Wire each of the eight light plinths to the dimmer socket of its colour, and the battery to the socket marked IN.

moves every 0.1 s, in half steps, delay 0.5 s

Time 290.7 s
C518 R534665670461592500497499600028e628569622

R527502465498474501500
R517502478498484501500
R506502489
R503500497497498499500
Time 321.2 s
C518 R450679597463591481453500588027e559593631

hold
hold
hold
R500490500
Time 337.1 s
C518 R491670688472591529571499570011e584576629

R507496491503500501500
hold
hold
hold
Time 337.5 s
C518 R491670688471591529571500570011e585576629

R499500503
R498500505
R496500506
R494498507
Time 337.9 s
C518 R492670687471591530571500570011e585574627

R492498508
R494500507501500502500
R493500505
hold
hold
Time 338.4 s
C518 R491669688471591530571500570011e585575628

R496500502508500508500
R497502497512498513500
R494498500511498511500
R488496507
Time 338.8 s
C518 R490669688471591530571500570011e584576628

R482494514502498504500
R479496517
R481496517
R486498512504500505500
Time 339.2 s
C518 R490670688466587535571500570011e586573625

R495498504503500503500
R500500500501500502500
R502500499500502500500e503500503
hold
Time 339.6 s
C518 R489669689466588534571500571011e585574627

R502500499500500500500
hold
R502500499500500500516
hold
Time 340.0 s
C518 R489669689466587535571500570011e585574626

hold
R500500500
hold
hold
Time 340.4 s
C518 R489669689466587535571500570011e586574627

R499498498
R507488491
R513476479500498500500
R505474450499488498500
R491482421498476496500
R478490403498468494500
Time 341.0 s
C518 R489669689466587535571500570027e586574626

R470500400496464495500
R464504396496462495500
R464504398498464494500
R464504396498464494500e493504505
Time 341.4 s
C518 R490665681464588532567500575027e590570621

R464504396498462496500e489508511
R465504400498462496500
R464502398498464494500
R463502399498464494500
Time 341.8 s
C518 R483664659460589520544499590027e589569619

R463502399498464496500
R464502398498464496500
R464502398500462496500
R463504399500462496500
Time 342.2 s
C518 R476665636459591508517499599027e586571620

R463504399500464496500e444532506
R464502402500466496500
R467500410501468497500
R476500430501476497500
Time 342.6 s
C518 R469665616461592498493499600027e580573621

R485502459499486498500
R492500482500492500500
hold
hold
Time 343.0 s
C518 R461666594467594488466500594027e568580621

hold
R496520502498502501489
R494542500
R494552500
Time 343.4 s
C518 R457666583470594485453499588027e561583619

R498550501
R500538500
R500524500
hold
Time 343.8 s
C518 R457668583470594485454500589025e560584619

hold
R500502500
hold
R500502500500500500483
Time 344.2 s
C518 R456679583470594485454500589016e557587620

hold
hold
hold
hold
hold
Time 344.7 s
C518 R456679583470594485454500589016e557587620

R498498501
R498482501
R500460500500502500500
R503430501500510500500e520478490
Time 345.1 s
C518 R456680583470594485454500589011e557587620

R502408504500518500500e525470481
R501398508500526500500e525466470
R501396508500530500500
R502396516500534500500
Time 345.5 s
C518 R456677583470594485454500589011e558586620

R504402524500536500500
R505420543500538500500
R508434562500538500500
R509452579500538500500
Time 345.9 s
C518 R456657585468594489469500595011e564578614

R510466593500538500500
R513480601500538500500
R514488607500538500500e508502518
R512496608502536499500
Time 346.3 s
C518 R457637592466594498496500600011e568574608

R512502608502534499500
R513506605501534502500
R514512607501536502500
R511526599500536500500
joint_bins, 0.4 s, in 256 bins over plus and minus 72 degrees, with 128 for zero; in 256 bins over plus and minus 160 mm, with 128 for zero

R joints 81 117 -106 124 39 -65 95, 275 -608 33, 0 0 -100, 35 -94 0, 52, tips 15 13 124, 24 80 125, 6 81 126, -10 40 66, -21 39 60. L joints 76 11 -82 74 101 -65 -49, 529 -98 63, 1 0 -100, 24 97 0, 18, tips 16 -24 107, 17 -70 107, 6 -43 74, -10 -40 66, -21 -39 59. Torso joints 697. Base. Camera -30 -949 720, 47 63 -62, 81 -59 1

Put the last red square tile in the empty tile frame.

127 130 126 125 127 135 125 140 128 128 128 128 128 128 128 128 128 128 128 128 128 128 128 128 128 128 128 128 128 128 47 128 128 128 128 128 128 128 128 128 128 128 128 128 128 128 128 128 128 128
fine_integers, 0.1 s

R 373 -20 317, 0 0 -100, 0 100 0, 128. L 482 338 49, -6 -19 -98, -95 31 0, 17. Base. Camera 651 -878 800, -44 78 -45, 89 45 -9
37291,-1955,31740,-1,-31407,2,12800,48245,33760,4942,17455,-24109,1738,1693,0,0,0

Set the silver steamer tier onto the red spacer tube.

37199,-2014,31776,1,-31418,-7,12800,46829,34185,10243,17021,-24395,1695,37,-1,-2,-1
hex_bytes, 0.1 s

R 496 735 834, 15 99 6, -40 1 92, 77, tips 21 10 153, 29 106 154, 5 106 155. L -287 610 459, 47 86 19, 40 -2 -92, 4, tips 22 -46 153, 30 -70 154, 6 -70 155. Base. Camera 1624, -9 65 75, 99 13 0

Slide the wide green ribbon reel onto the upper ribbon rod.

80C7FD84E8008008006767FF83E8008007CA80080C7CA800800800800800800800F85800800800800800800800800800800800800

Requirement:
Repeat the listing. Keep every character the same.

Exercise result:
Wire each of the eight light plinths to the dimmer socket of its colour, and the battery to the socket marked IN.

moves every 0.1 s, in half steps, delay 0.5 s

Time 290.7 s
C518 R534665670461592500497499600028e628569622

R527502465498474501500
R517502478498484501500
R506502489
R503500497497498499500
Time 321.2 s
C518 R450679597463591481453500588027e559593631

hold
hold
hold
R500490500
Time 337.1 s
C518 R491670688472591529571499570011e584576629

R507496491503500501500
hold
hold
hold
Time 337.5 s
C518 R491670688471591529571500570011e585576629

R499500503
R498500505
R496500506
R494498507
Time 337.9 s
C518 R492670687471591530571500570011e585574627

R492498508
R494500507501500502500
R493500505
hold
hold
Time 338.4 s
C518 R491669688471591530571500570011e585575628

R496500502508500508500
R497502497512498513500
R494498500511498511500
R488496507
Time 338.8 s
C518 R490669688471591530571500570011e584576628

R482494514502498504500
R479496517
R481496517
R486498512504500505500
Time 339.2 s
C518 R490670688466587535571500570011e586573625

R495498504503500503500
R500500500501500502500
R502500499500502500500e503500503
hold
Time 339.6 s
C518 R489669689466588534571500571011e585574627

R502500499500500500500
hold
R502500499500500500516
hold
Time 340.0 s
C518 R489669689466587535571500570011e585574626

hold
R500500500
hold
hold
Time 340.4 s
C518 R489669689466587535571500570011e586574627

R499498498
R507488491
R513476479500498500500
R505474450499488498500
R491482421498476496500
R478490403498468494500
Time 341.0 s
C518 R489669689466587535571500570027e586574626

R470500400496464495500
R464504396496462495500
R464504398498464494500
R464504396498464494500e493504505
Time 341.4 s
C518 R490665681464588532567500575027e590570621

R464504396498462496500e489508511
R465504400498462496500
R464502398498464494500
R463502399498464494500
Time 341.8 s
C518 R483664659460589520544499590027e589569619

R463502399498464496500
R464502398498464496500
R464502398500462496500
R463504399500462496500
Time 342.2 s
C518 R476665636459591508517499599027e586571620

R463504399500464496500e444532506
R464502402500466496500
R467500410501468497500
R476500430501476497500
Time 342.6 s
C518 R469665616461592498493499600027e580573621

R485502459499486498500
R492500482500492500500
hold
hold
Time 343.0 s
C518 R461666594467594488466500594027e568580621

hold
R496520502498502501489
R494542500
R494552500
Time 343.4 s
C518 R457666583470594485453499588027e561583619

R498550501
R500538500
R500524500
hold
Time 343.8 s
C518 R457668583470594485454500589025e560584619

hold
R500502500
hold
R500502500500500500483
Time 344.2 s
C518 R456679583470594485454500589016e557587620

hold
hold
hold
hold
hold
Time 344.7 s
C518 R456679583470594485454500589016e557587620

R498498501
R498482501
R500460500500502500500
R503430501500510500500e520478490
Time 345.1 s
C518 R456680583470594485454500589011e557587620

R502408504500518500500e525470481
R501398508500526500500e525466470
R501396508500530500500
R502396516500534500500
Time 345.5 s
C518 R456677583470594485454500589011e558586620

R504402524500536500500
R505420543500538500500
R508434562500538500500
R509452579500538500500
Time 345.9 s
C518 R456657585468594489469500595011e564578614

R510466593500538500500
R513480601500538500500
R514488607500538500500e508502518
R512496608502536499500
Time 346.3 s
C518 R457637592466594498496500600011e568574608

R512502608502534499500
R513506605501534502500
R514512607501536502500
R511526599500536500500
joint_bins, 0.4 s, in 256 bins over plus and minus 72 degrees, with 128 for zero; in 256 bins over plus and minus 160 mm, with 128 for zero

R joints 81 117 -106 124 39 -65 95, 275 -608 33, 0 0 -100, 35 -94 0, 52, tips 15 13 124, 24 80 125, 6 81 126, -10 40 66, -21 39 60. L joints 76 11 -82 74 101 -65 -49, 529 -98 63, 1 0 -100, 24 97 0, 18, tips 16 -24 107, 17 -70 107, 6 -43 74, -10 -40 66, -21 -39 59. Torso joints 697. Base. Camera -30 -949 720, 47 63 -62, 81 -59 1

Put the last red square tile in the empty tile frame.

127 130 126 125 127 135 125 140 128 128 128 128 128 128 128 128 128 128 128 128 128 128 128 128 128 128 128 128 128 128 47 128 128 128 128 128 128 128 128 128 128 128 128 128 128 128 128 128 128 128
fine_integers, 0.1 s

R 373 -20 317, 0 0 -100, 0 100 0, 128. L 482 338 49, -6 -19 -98, -95 31 0, 17. Base. Camera 651 -878 800, -44 78 -45, 89 45 -9
37291,-1955,31740,-1,-31407,2,12800,48245,33760,4942,17455,-24109,1738,1693,0,0,0

Set the silver steamer tier onto the red spacer tube.

37199,-2014,31776,1,-31418,-7,12800,46829,34185,10243,17021,-24395,1695,37,-1,-2,-1
hex_bytes, 0.1 s

R 496 735 834, 15 99 6, -40 1 92, 77, tips 21 10 153, 29 106 154, 5 106 155. L -287 610 459, 47 86 19, 40 -2 -92, 4, tips 22 -46 153, 30 -70 154, 6 -70 155. Base. Camera 1624, -9 65 75, 99 13 0

Slide the wide green ribbon reel onto the upper ribbon rod.

80C7FD84E8008008006767FF83E8008007CA80080C7CA800800800800800800800F85800800800800800800800800800800800800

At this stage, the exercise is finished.